The second fund’s investor base reflects a diversification beyond the Middle Eastern oil money that provided most of the first $100 billion fund’s outside capital as it touts industry-beating returns.
“Those investing two years ago were investing in the vision, there was no proof the concept was going to succeed,” said Sanford C. Bernstein analyst Chris Lane.
“Given the track record achieved over the last two years Vision Fund 2 has been substantially de-risked,” he said.
SoftBank said in May the first fund has generated a 45% internal rate of return for investors in its common shares, or 29% when debt-like preferred shares are included – although the gains are mostly unrealised.
Other investors in the fund include the National Investment Corporation of National Bank of Kazakhstan, Standard Chartered Bank, and undisclosed investors from Taiwan.
“The objective of the fund is to facilitate the continued acceleration of the AI revolution through investment in market-leading, tech-enabled growth companies,” the Japanese conglomerate said in its statement.
SoftBank did not name Goldman Sachs Group as an investor.
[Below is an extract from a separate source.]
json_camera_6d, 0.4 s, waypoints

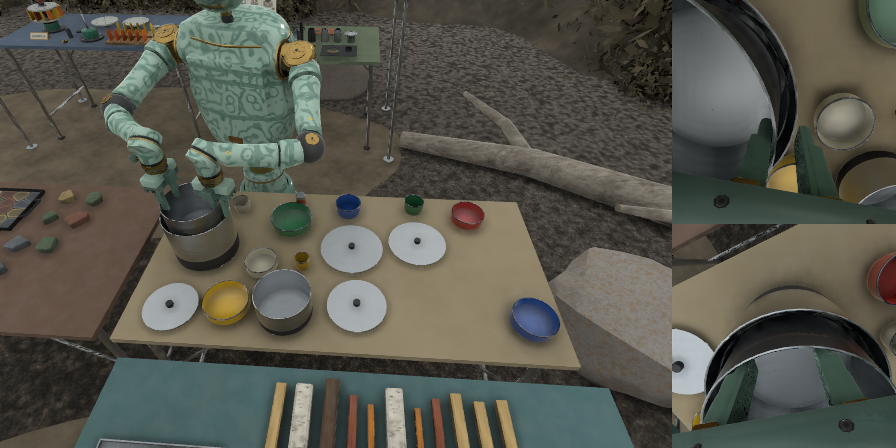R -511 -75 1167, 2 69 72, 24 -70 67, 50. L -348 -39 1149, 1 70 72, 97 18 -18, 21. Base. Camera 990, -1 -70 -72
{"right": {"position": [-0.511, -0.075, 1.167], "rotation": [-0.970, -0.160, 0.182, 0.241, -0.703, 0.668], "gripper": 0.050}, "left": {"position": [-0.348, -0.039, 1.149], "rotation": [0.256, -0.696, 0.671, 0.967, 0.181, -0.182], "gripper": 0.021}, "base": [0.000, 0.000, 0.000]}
The Wall Street Journal on Wednesday said the U.S. investment bank would invest in the fund.
The first Vision Fund launched two years ago with $60 billion in backing from the sovereign wealth funds of Saudi Arabia and Abu Dhabi and has already burned through much of its capital with investments in over 80 late-stage tech startups.
Following bets on startups include Uber and WeWork parent The We Company by the first fund, the new fund should allow SoftBank to continue a spending spree that has reshaped the venture capital industry as it outguns less capitalised rivals.
Saudi Arabia and Abu Dhabi were absent from the list of the second fund’s investors. SoftBank said it was still talking to more potential investors and that it expected the fund’s anticipated capital to grow further.